We want to amplify the effectiveness of our researchers by providing them software that can estimate causal effects models efficiently, and can integrate causal effects into large engineering systems. This can be challenging when algorithms for causal effects need to fit a model, condition on context and possible actions to take, score the response variable, and compute differences between counterfactuals. Computation can explode and become overwhelming when this is done with large datasets, with high dimensional features, with many possible actions to choose from, and with many responses. In order to gain broad software integration of causal effects models, a significant investment in software engineering, especially in computation, is needed. To address the challenges, Netflix has been building an interdisciplinary field across causal inference, algorithm design, and numerical computing, which we now want to share with the rest of the industry as computational causal inference (CompCI). A whitepaper detailing the field can be found here.

Computational causal inference brings a software implementation focus to causal inference, especially in regards to high performance numerical computing. We are implementing several algorithms to be highly performant, with a low memory footprint. As an example, our XP is pivoting away from two sample t-tests to models that estimate average effects, heterogeneous effects, and time-dynamic treatment effects. These effects help the business understand the user base, different segments in the user base, and whether there are trends in segments over time. We also take advantage of user covariates throughout these models in order to increase statistical power. While this rich analysis helps to inform business strategy and increase member joy, the volume of the data demands large amounts of memory, and the estimation of the causal effects on such volume of data is computationally heavy.

In the past, the computations for covariate adjusted heterogeneous effects and time-dynamic effects were slow, memory heavy, hard to debug, a large source of engineering risk, and ultimately could not scale to many large experiments. Using optimizations from CompCI, we can estimate hundreds of conditional average effects and their variances on a dataset with 10 million observations in 10 seconds, on a single machine. In the extreme, we can also analyze conditional time dynamic treatment effects for hundreds of millions of observations on a single machine in less than one hour. To achieve this, we leverage a software stack that is completely optimized for sparse linear algebra, a lossless data compression strategy that can reduce data volume, and mathematical formulas that are optimized specifically for estimating causal effects. We also optimize for memory and data alignment.

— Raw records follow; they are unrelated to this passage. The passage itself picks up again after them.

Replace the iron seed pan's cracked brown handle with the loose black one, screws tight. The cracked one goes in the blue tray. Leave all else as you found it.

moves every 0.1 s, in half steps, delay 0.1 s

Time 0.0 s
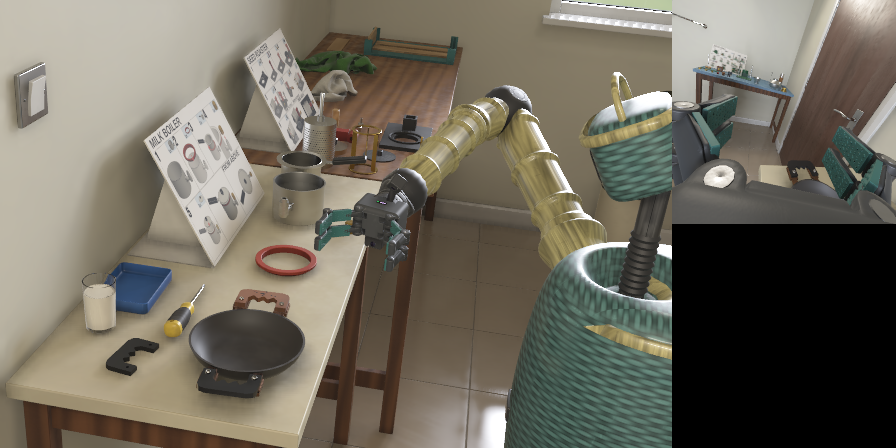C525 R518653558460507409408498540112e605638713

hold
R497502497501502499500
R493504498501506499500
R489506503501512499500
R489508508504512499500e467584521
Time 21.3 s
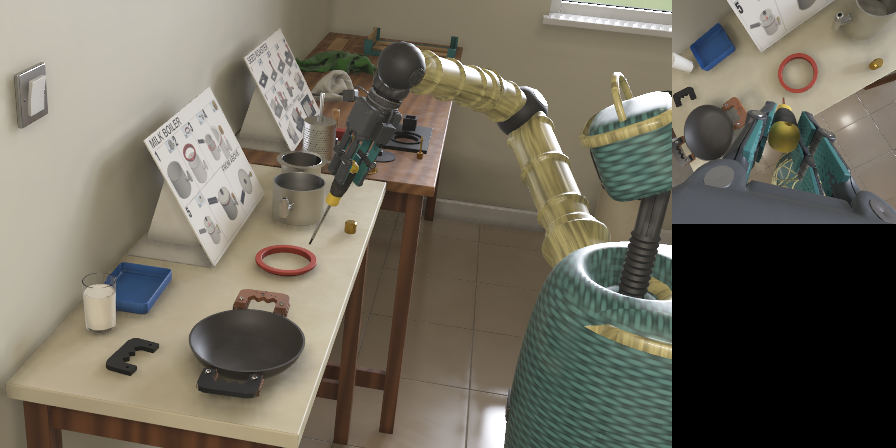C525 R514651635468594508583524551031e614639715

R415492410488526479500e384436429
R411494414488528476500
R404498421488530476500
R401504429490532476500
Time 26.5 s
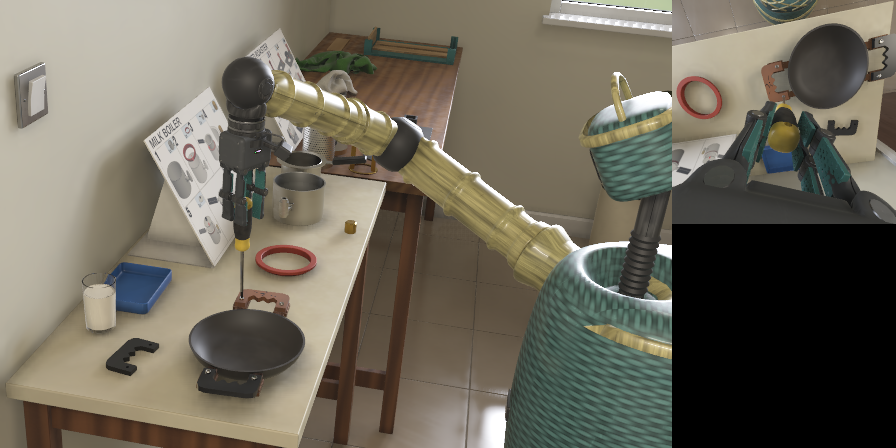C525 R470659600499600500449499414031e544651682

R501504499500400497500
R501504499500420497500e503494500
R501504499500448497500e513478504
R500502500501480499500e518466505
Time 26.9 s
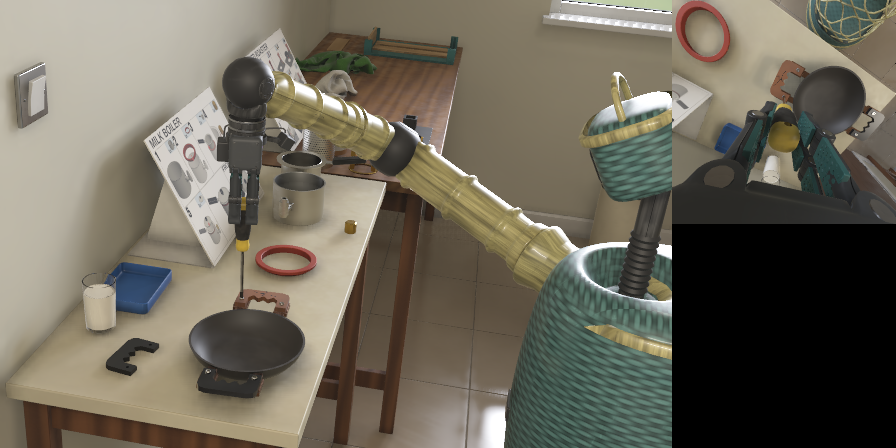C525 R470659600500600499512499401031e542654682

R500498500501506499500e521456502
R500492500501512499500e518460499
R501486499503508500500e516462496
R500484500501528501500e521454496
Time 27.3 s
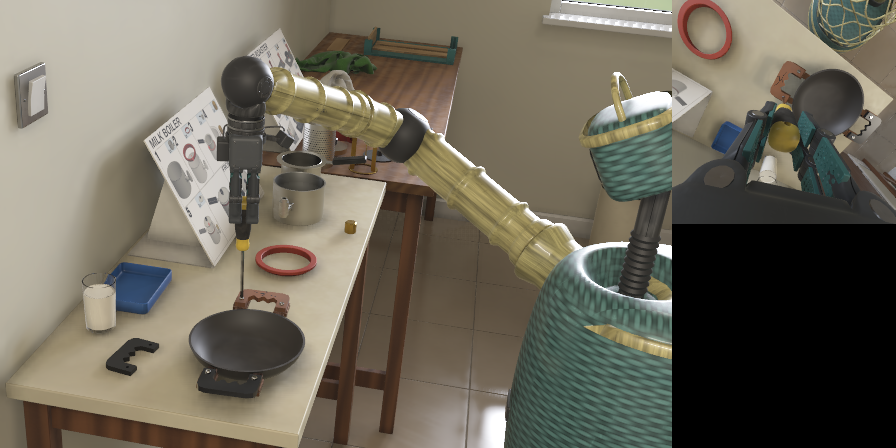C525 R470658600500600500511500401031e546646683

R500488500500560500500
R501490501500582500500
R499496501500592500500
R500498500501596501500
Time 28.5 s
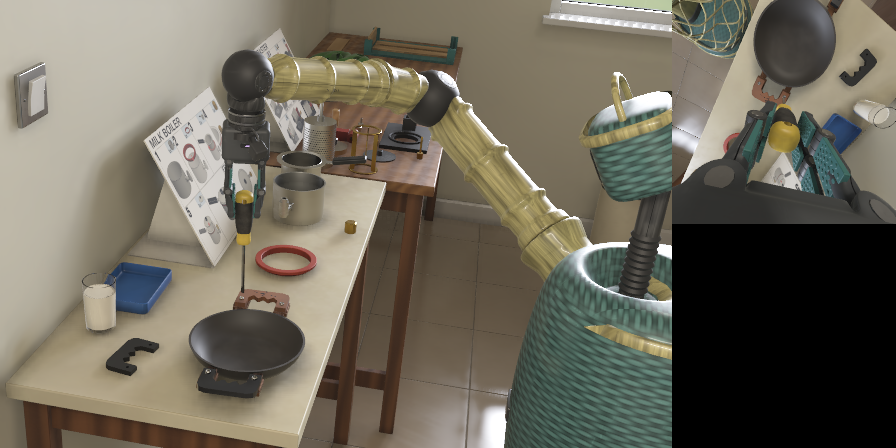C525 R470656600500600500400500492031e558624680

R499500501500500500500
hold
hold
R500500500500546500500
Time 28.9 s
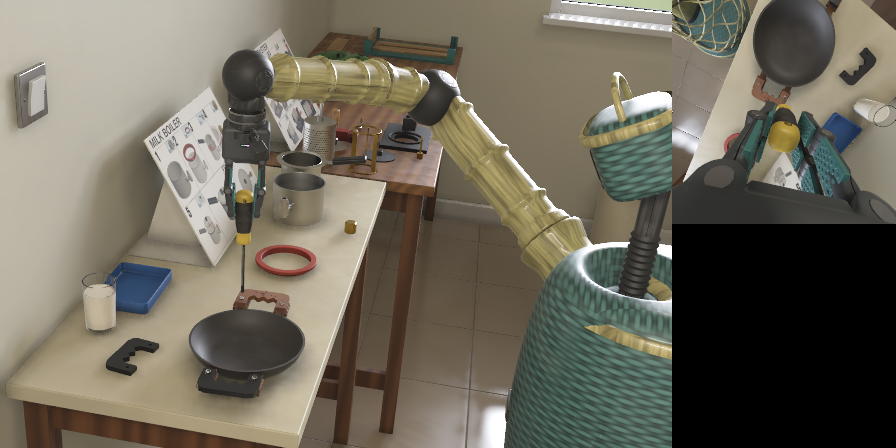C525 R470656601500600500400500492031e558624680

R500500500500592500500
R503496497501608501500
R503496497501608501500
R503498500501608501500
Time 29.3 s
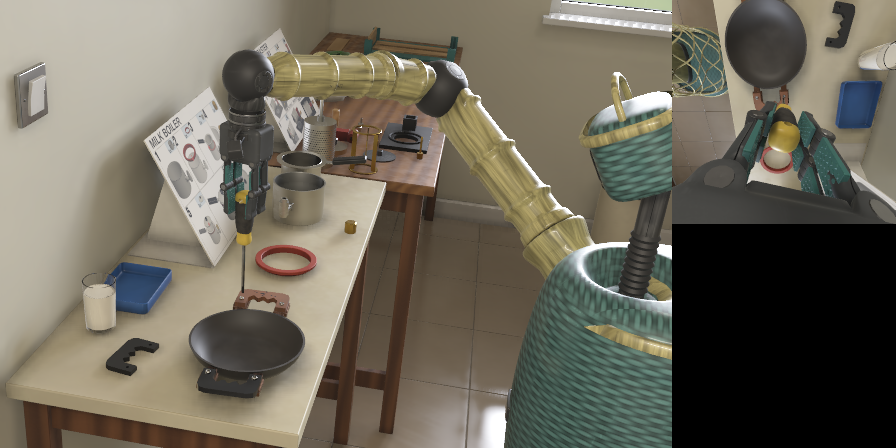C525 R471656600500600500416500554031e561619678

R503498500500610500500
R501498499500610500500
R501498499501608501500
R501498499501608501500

This level of computing affords us a lot of luxury. First, the ability to scale complex models means we can deliver rich insights for the business. Second, being able to analyze large datasets for causal effects in seconds increases research agility. Third, analyzing data on a single machine makes debugging easy. Finally, the scalability makes computation for large engineering systems tractable, reducing engineering risk.

Computational causal inference is a new, interdisciplinary field we are announcing because we want to build it collectively with the broader community of experimenters, researchers, and software engineers. The integration of causal inference into engineering systems can lead to large amounts of new innovation. Being an interdisciplinary field, it truly requires the community of local, domain experts to unite. We have released a whitepaper to begin the discussion. There, we describe the rising demand for scalable causal inference in research and in software engineering systems. Then, we describe the state of common causal effects models. Afterwards, we describe what we believe can be a good software framework for estimating and optimizing for causal effects.

Finally, we close the CompCI whitepaper with a series of open challenges that we believe require an interdisciplinary collaboration, and can unite the community around. For example:

  1. Time dynamic treatment effects are notoriously hard to scale. They require a panel of repeated observations, which generate large datasets. They also contain autocorrelation, creating complications for estimating the variance of the causal effect. How can we make the computation for the time-dynamic treatment effect, and its distribution, more scalable?
  2. In machine learning, specifying a loss function and optimizing it using numerical methods allows a developer to interact with a single, umbrella framework that can span several models. Can such an umbrella framework exist to specify different causal effects models in a unified way? For example, could it be done through the generalized method of moments? Can it be computationally tractable?
  3. How should we develop software that understands if a causal parameter is identified? A solution to this helps to create software that is safe to use, and can provide safe, programmatic access to the analysis of causal effects. We believe there are many edge cases in identification that require an interdisciplinary group to solve.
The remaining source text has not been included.